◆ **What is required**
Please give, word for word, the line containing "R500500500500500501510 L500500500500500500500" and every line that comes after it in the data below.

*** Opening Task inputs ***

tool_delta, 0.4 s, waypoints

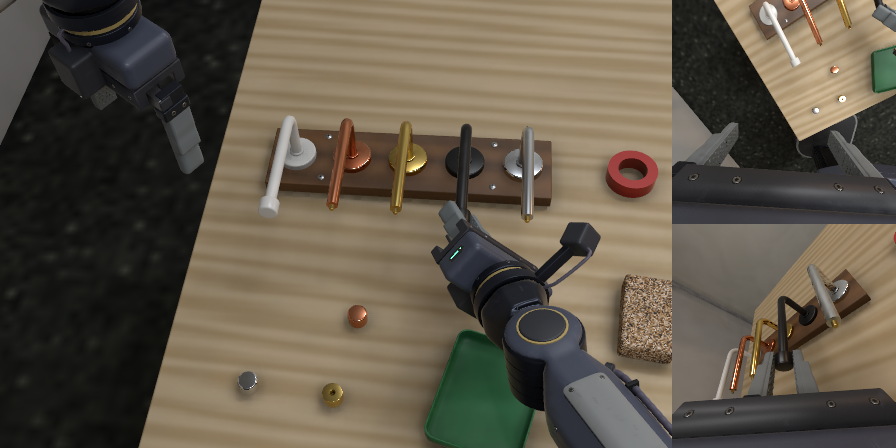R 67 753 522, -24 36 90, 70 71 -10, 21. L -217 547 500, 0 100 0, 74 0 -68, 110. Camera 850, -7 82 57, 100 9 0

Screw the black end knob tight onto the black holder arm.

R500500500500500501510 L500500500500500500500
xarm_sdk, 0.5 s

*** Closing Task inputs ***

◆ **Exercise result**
R500500500500500501510 L500500500500500500500
xarm_sdk, 0.5 s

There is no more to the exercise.